The longer social-distancing goes on the greater the negative impact it will have on our economy and real estate. Ironically, the longer social-distancing goes on the greater the positive impact it will probably have on urbanism. Hopefully, people will come to miss safer bike rides, spending more quality time with their families, going for walks and getting to know their neighbors.   
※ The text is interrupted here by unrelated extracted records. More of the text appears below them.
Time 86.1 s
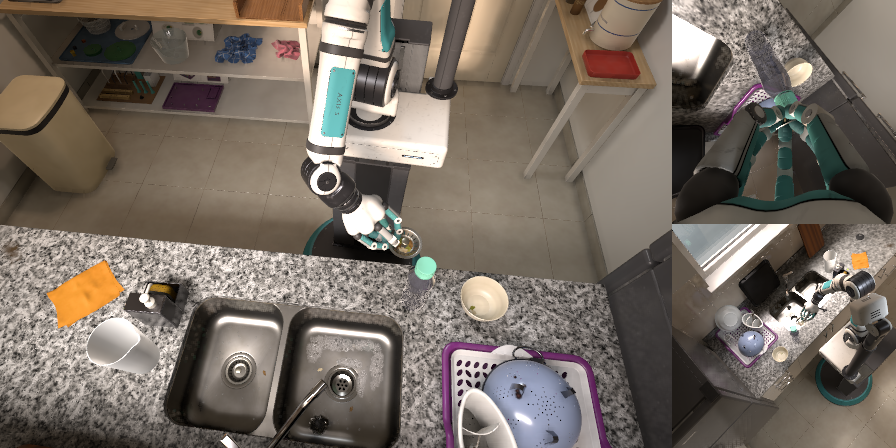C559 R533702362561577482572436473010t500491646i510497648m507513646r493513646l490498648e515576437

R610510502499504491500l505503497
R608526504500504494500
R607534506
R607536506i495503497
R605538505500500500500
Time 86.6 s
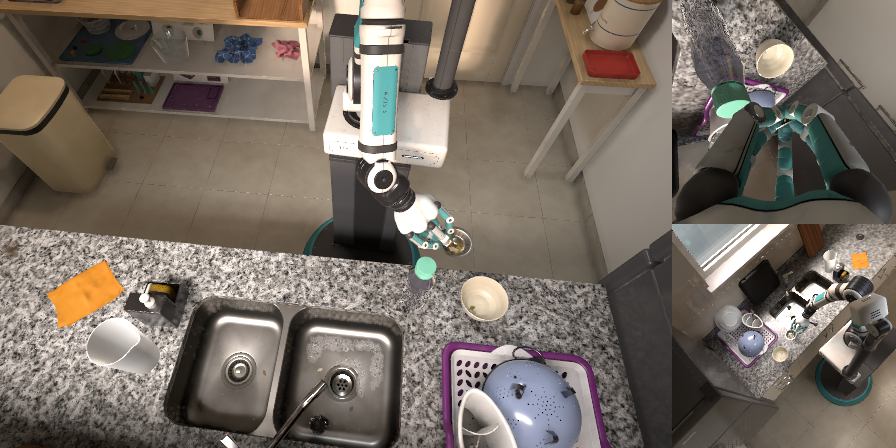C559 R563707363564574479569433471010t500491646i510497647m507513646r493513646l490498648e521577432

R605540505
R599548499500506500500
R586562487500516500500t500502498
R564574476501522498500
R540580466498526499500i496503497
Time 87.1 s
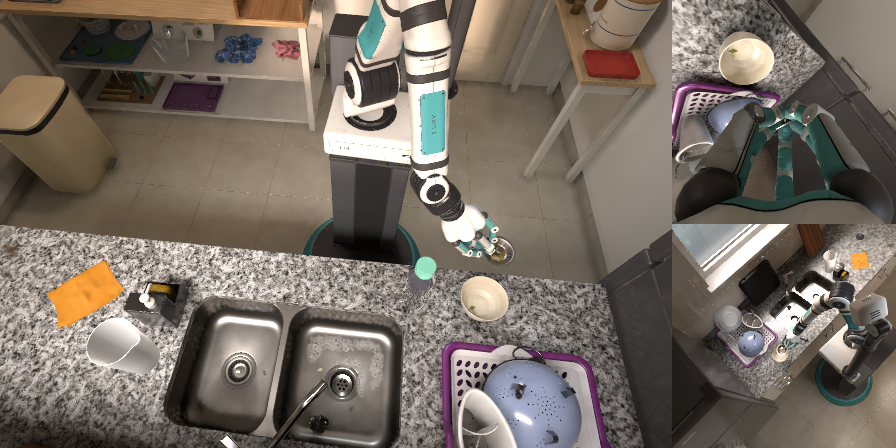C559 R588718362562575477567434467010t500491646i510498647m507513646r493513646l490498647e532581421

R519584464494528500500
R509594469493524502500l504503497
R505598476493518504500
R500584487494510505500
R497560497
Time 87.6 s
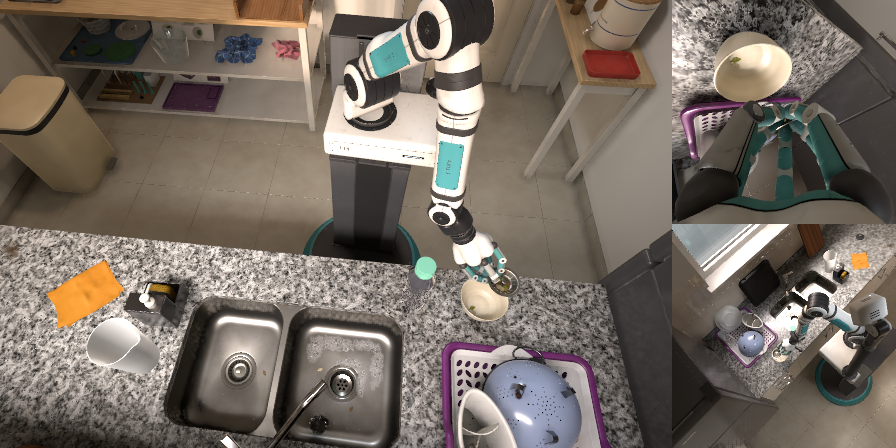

So when will social distancing end? It all comes down to how many deaths we as a society are willing to deem acceptable. As “The Donald” stated  every year 40,000 people are killed in motor vehicle crashes (a pandemic in its own right). Many of these crashes are preventable if we designed roads that prioritized safety of all users rather than moving motor vehicles quickly.  Many Coronavirus deaths can also be prevented if we prioritize social distancing over opening up the economy quickly. As a society we are willing to turn a blind eye to the 40,000 people that are killed every year and the hundreds of thousands of people that are critically injured in motor-vehicle crashes. Is our priority saving lives or saving the economy?  My guess is that at some point we will prioritize the economy. This will probably happen sooner rather than later. Hopefully we won’t forget about all the good that has come out of social distancing and the quick and positive impact it has had on urbanism, even if it was only for a couple of short months.